What Is A&D's Super Hybrid Sensor (SHS) Technology?
Published by AND Gulf Technical Team ·
Super Hybrid Sensor (SHS) is A&D Japan's patented weighing mechanism that combines electromagnetic force restoration (EMFR) — the technology used in analytical balances — with a single-point parallelogram load cell architecture. The result is a balance that achieves analytical-grade repeatability and linearity while stabilising approximately 3× faster than conventional EMFR balances, making it the preferred mechanism for high-throughput laboratory and production floor weighing applications.
How conventional EMFR balances work
Electromagnetic force restoration balances measure mass by applying an opposing electromagnetic force to the balance beam until equilibrium is reached. The current required to maintain equilibrium is proportional to the mass on the pan. EMFR balances are the reference standard for high-precision analytical weighing because the electromagnetic mechanism has no moving parts that wear, provides intrinsically linear output, and achieves readability to 0.001 mg.
The limitation of conventional EMFR is speed: the electromagnetic coil must settle to equilibrium after a load is placed, and any vibration or air current during this settling process causes erratic readings. This is why analytical balances require enclosed draft shields and anti-vibration tables — and why they are typically slower to stabilise (3–10 seconds) than strain gauge balances.
How SHS differs
SHS uses a single-point parallelogram load cell — the mechanism used in precision and industrial balances — as the primary mechanical element, but applies electromagnetic force feedback to the load cell output rather than to a separate beam.
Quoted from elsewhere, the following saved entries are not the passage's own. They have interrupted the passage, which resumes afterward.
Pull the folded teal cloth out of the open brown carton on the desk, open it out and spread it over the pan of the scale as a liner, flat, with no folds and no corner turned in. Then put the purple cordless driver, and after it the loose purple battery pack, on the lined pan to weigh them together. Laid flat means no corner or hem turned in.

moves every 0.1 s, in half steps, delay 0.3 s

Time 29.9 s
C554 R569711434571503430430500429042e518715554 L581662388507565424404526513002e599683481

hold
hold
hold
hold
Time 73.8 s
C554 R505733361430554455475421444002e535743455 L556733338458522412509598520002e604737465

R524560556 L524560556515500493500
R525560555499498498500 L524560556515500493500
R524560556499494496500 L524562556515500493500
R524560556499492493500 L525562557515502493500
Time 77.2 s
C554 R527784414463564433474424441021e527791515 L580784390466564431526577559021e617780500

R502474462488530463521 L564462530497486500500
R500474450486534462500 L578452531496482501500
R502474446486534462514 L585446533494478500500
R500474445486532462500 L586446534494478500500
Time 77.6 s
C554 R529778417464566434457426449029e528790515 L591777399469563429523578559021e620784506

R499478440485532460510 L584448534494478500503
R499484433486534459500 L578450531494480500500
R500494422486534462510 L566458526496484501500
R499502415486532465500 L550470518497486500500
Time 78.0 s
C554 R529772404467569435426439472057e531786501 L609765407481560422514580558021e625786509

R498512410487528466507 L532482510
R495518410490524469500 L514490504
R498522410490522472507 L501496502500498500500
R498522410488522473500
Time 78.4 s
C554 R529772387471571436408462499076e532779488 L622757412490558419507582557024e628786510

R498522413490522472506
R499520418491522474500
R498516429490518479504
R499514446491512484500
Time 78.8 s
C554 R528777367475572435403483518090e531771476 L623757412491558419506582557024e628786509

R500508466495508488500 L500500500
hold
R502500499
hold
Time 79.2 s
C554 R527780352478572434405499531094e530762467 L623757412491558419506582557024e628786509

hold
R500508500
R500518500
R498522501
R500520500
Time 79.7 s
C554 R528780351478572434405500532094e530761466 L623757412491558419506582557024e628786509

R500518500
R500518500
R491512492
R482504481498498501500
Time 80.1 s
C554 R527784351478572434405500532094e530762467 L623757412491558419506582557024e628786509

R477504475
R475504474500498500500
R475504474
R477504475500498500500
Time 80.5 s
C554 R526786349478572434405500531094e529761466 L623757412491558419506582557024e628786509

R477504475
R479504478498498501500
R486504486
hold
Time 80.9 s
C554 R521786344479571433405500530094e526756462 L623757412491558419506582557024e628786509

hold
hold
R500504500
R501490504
This architecture gives SHS the corner-load immunity of a parallelogram cell (any off-centre placement of the sample on the pan gives the same result as centred placement) while retaining the linearity and repeatability of electromagnetic force restoration.
The practical result is faster stabilisation: A&D SHS balances typically stabilise in 1.0–1.5 seconds, versus 3–5 seconds for conventional EMFR analytical balances. For a pharmaceutical dispensing operation weighing 200 samples per shift, this difference translates to approximately 15 minutes of recovered productivity.
SHS versus strain gauge — what's the difference?
Conventional precision and industrial balances use strain gauge load cells: a metal beam deforms under load, and the resistance change in attached strain gauges is measured. Strain gauges are inexpensive and robust, but their output drifts with temperature and they cannot match EMFR linearity at high resolutions (below 0.01 g). SHS delivers EMFR-quality linearity at precision-balance stabilisation speeds — the best of both technologies.
For the end user, this means A&D SHS precision balances (GX-A/GF-A, FZ-i/FX-i series) outperform competitor strain-gauge balances on repeatability (typically ±0.05–0.1 mg vs ±0.2–0.3 mg for strain gauge at the same capacity) and maintain this performance across the ambient temperature range found in UAE laboratories and manufacturing facilities.
Which A&D instruments use SHS?
SHS is used in A&D Japan's full analytical and precision balance range, including the BM Series micro-analytical balances, GH and GR Series analytical balances, GX-A/GF-A Apollo Series precision balances, FZ-i/FX-i Series precision balances, and the HR-i Series top-loading balances. The SHS mechanism is the primary reason A&D balances command a price premium over entry-level strain-gauge precision balances, and why they are the preferred instrument for pharmaceutical QC, gold trading, and analytical laboratory applications in the UAE.